To install the core Dash library, use your favourite installer, ideally inside a dedicated virtual environment, e.g.
$ uv pip install dash
$ pip install dash
$ conda install -c conda-forge dashWhile you can run Dash inside JupyterHub on the training cluster, I have not succeeded in getting jupyter_mode="inline" to work as intended for displaying interactive Dash apps inside a remote Jupyter notebook. By default, Dash starts a standalone web server, and JupyterHub (even when running on the same compute node) has no awareness of it.
There are manual ways to connect the two, but in practice the browser blocks this setup as mixed content for security reasons, since the notebook and the Dash app are served from separate web servers.
Long story short, I haven’t found a reliable, simple way to run Dash in a remote Jupyter notebook on the training cluster. On top of that, Dash doesn’t offer a clean way to stop the server — you have to kill the underlying Python process, which makes the setup even more awkward.
For these reasons, I will demo it locally on my computer – which is probably how you should develop Dash apps in the first place.
Here is how I installed Dash on my computer, along with some dependencies:
uv pip install dash # main Dash library
uv pip install dash-ag-grid # to display tabular data components
uv pip install dash-bootstrap-components # community-maintained styling library
uv pip install dash-mantine-components # community-maintained styling library
uv pip install dash_vtk # for VTK
uv pip install scikit-imageBaseline plot without Dash
On my computer I already have a setup that opens every Plotly plot in a new browser tab, using the setup mentioned at the start of this workshop. As a reminder, if you need to redirect your plot, use one of these options:
import plotly.io as pio
pio.renderers.default = 'notebook'
pio.renderers.default = 'browser'Let’s create a simple scatter plot with Graph Objects:
import plotly.graph_objs as go
import numpy as np
npoints = 100
trace = go.Scatter(x=np.random.rand(npoints),
y=np.random.rand(npoints),
mode='markers', marker=dict(size=[30]*npoints))
fig = go.Figure(data=[trace])
fig.update_layout(xaxis=dict(range=[0,1]), yaxis=dict(range=[0, 1]))

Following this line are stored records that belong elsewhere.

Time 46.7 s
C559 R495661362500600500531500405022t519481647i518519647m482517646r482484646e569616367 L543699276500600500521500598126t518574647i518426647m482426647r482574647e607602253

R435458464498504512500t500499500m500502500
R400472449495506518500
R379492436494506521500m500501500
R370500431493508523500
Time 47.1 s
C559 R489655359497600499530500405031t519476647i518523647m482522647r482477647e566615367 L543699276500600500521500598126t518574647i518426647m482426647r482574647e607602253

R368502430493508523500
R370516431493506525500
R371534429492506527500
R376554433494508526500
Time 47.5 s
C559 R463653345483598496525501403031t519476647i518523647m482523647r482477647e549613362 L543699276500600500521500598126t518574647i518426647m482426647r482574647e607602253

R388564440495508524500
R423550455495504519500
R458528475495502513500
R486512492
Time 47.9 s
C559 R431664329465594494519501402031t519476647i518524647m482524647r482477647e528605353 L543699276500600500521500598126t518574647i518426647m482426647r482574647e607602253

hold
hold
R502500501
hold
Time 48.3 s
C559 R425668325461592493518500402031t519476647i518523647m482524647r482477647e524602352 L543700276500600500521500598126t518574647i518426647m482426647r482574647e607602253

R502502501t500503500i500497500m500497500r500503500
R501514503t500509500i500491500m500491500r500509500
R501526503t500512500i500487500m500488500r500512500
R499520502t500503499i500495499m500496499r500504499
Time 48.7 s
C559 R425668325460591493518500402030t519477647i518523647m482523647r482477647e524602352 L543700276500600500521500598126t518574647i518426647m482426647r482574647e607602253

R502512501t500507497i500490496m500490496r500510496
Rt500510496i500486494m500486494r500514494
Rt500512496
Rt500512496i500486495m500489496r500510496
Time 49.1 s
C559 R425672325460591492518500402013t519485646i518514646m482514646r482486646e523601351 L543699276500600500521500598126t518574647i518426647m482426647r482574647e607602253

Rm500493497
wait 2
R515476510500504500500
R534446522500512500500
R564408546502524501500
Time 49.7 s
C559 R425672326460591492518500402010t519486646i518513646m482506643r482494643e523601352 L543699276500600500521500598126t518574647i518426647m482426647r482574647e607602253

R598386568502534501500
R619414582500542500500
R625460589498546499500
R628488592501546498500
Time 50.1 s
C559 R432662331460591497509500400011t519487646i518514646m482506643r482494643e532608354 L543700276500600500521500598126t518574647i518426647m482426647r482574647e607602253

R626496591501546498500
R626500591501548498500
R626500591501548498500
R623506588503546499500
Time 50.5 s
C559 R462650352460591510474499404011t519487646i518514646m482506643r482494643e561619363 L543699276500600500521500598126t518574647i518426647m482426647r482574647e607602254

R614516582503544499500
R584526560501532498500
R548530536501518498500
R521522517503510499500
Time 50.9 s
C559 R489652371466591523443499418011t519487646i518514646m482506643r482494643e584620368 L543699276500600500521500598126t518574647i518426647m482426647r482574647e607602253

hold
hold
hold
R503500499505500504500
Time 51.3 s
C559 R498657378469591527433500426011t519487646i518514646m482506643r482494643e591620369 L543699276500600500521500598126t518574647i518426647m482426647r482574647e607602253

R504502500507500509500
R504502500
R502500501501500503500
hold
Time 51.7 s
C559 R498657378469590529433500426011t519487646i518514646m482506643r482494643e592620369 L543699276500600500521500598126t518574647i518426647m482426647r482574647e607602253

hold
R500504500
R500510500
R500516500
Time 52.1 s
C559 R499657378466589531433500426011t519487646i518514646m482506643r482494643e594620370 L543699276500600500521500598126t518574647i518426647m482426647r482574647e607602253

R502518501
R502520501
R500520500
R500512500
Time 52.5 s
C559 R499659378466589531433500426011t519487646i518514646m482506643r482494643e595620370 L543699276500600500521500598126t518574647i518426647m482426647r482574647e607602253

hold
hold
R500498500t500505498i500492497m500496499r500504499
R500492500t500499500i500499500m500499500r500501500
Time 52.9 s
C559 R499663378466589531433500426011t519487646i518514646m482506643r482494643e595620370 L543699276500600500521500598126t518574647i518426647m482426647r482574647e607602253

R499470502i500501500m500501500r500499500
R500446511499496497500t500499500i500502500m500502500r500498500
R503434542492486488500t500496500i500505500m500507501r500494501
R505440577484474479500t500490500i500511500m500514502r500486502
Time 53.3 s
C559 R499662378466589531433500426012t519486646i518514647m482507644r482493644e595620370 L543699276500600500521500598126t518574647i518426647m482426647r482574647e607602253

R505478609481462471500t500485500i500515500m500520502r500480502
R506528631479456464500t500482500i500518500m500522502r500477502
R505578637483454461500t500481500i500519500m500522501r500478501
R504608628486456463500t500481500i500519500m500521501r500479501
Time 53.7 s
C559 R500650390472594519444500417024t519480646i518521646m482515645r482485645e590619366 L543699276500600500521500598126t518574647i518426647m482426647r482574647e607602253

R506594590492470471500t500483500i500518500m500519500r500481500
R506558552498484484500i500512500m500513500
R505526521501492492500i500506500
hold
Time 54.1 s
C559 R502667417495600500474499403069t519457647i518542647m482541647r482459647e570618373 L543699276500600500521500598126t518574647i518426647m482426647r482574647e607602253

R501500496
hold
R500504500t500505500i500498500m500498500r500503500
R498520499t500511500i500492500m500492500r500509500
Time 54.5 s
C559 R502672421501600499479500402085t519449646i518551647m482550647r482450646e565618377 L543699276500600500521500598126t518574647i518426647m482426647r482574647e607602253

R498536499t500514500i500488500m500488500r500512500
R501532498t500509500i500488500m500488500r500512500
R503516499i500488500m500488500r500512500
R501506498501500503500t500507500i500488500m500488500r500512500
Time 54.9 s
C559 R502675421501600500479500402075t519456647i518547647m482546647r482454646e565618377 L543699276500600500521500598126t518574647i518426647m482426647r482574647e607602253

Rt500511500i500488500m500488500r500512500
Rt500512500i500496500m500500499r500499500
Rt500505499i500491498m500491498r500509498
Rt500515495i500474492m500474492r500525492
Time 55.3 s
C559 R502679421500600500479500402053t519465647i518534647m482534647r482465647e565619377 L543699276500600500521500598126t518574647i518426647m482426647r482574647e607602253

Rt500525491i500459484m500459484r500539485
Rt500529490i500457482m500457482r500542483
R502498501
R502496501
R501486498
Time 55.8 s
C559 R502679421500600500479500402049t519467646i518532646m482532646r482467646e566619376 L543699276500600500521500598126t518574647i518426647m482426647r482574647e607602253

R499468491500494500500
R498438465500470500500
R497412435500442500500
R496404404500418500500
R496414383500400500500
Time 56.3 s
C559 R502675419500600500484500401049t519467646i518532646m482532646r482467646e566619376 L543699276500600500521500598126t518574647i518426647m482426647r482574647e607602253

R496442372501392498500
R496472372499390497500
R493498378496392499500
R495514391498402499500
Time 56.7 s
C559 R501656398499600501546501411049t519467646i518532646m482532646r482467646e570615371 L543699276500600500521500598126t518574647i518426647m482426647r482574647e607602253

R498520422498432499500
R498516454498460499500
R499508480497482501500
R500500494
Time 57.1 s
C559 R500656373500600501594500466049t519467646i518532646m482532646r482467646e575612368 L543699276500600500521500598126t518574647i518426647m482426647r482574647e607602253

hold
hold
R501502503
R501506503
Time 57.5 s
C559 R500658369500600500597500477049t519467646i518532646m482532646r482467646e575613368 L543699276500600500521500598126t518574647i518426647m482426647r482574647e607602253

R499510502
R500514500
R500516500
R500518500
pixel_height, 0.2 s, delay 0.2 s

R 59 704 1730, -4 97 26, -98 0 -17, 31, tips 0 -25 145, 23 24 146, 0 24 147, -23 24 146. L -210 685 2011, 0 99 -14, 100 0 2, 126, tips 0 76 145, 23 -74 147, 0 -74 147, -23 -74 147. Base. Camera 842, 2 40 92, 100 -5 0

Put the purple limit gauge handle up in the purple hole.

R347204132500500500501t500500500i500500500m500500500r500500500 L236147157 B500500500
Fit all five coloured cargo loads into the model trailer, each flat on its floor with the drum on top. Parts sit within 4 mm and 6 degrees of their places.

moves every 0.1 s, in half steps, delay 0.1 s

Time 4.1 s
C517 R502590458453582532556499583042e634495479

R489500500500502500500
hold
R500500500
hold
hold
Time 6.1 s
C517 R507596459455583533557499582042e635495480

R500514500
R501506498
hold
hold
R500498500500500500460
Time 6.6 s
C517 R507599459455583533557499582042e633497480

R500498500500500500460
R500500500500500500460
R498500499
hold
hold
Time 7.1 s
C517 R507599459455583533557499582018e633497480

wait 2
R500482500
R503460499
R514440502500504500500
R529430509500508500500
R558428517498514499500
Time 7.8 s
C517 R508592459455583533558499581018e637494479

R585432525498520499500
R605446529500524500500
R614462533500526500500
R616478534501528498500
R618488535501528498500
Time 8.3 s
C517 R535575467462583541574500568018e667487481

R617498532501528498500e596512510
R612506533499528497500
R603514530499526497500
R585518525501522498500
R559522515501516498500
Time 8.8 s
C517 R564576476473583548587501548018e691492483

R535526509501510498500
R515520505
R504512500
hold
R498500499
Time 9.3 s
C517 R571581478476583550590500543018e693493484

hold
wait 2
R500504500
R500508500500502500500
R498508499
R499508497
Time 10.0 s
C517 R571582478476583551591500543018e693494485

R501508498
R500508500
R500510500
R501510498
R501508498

fig.show()Alternatively, we could create the same plot with Plotly Express:
import plotly.express as px
import numpy as np
npoints = 100
fig = px.scatter(x=np.random.rand(npoints),
y=np.random.rand(npoints),
range_x=[0,1], range_y=[0,1])
fig.update_traces(marker=dict(size=30, opacity=0.8))
fig.show()Baseline plot in Dash
To serve our Graph Objects plot inside Dash, we create a script scatter1.py:
# save this as scatter1.py
import plotly.graph_objs as go
import numpy as np
from dash import Dash, html, dcc # dcc = Dash Core Components library
npoints = 100
trace = go.Scatter(x=np.random.rand(npoints), y=np.random.rand(npoints),
mode='markers', marker=dict(size=[30]*npoints))
fig = go.Figure(data=[trace])
fig.update_layout(xaxis=dict(range=[0,1]), yaxis=dict(range=[0, 1]),
width=800, height=800)
app = Dash() # launch an instance of a Dash app
app.layout = [
html.Div(children='Dash scatter plot with GO'), # content container
dcc.Graph(figure=fig) # our plot container from Dash Core Components
]
app.run(debug=True) # run the instanceYou must run a Dash script by passing it to the Python interpreter:
python scatter1.pyBecause of how Dash is designed, running this script from a Python shell won’t work (the code will run, but nothing will be displayed on the output port). One particularly nice feature of Dash – that would be difficult to replicate in a shell – is hot reloading: whenever you change the script file, Dash automatically re-executes it and refreshes the app.
In this code above html.Div is a wrapper for standard html5 block-level container (content division element). It takes a list of content elements (or a single element) and CSS utility classes for styling. For an example of a list, replace
app.layout = [
html.Div(children='Dash scatter plot with Graph Objects'), # content container
dcc.Graph(figure=fig)
]with a list containing a title and a paragraph:
app.layout = [
html.Div(children=[html.H1("Dash scatter plot with Graph Objects"),
html.P("This is a paragraph.")]),
dcc.Graph(figure=fig)
]Alternatively, you can use Plotly Express functions with Dash:
# save this as scatter2.py
import plotly.express as px
import numpy as np
from dash import Dash, html, dcc, callback, Output, Input
npoints = 100
fig = px.scatter(x=np.random.rand(npoints), y=np.random.rand(npoints),
range_x=[0,1], range_y=[0,1], width=800, height=800)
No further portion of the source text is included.